As the newly appointed squad leaders, we four weaklings were sent to the front and back of every PT formation. Running in front of the pace-setters was hard enough, but running behind the group was impossible, for the pace is quicker in the back. What was worse than that was that we, the "road guards," were made to run all the way to the front of the formation to stop traffic at intersections, and then once the entire platoon had passed by, we had to book it back to catch up again. And there was no stopping, either. Oh no. When we reached each intersection, hearts pounding, we were made to run in place until all the others, the stronger girls, passed by. It was the most grueling experience of my life, but I did become a better runner for it.

Then one day it all became a joke. After being slowly tortured at drill and ceremony on the blazing black asphalt, we were sent for hand-to-hand combat training where we were to learn how to defend ourselves with an unloaded weapon. We were paired off and shown various holds and counter maneuvers for a time. Then the instructor told us to attach our bayonets to the ends of our rifles and proceeded to show us how to joust with an opponent. At some point, the instructor began shouting, "What are you going to do!" And our very expected response, "Kill, Drill Sergeant! Kill!" There we were, teenage girls, gouging bayonets at each other and screaming like banshees. "Kill! Kill, Drill Sergeant!" Suddenly it dawned on me how ludicrous it all was. For the first time in weeks, I laughed. And that's when I knew I had discovered the most valuable survival technique of all: not to take things too seriously. Ain't nothing but a th'ang, Drill Sergeant. Ain't nothing but a th'ang, we'd learned to say somewhere along the way.
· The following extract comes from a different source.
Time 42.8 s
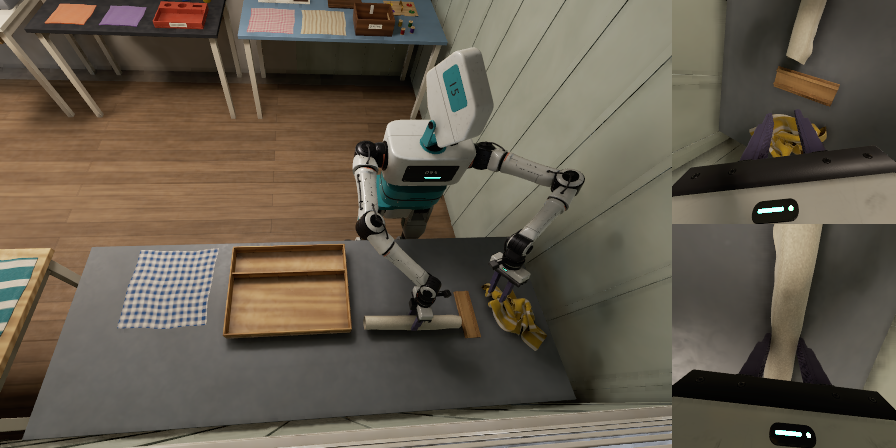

I am often reminded how ineffectual we are when we succumb to fear, when we white-knuckle anything, our lives, our work. Writing demands more fortitude than anyone can ever properly prepare you for. MFA programs are boot camps (in the sense that they're total immersion communities) designed to make us look and act like writers, to teach us a few basic survival skills. But the battle with our own faltering confidence comes later, and I can tell you that no drill instructor or writing instructor has ever been so disappointed with me as I have been with myself. Writing, we're often told, is a muscle we must stretch and develop. It takes discipline, yes, but something else, too: courage of heart, trust in the powers that be, faith, one deep breath at a time. Fifty shimmering pages? Ain't nothing but a th'ang.

3 comments:

Susan Woodring said...

Courage of heart: so, so true.

Geez, I can't believe you survived all that. What an amazing story.

Kyle Minor said...

This was a good essay, Sheryl.

sherylmonks said...

Thanks, Kyle, Susan. I'm grateful for the example you both set -- and the encouragement.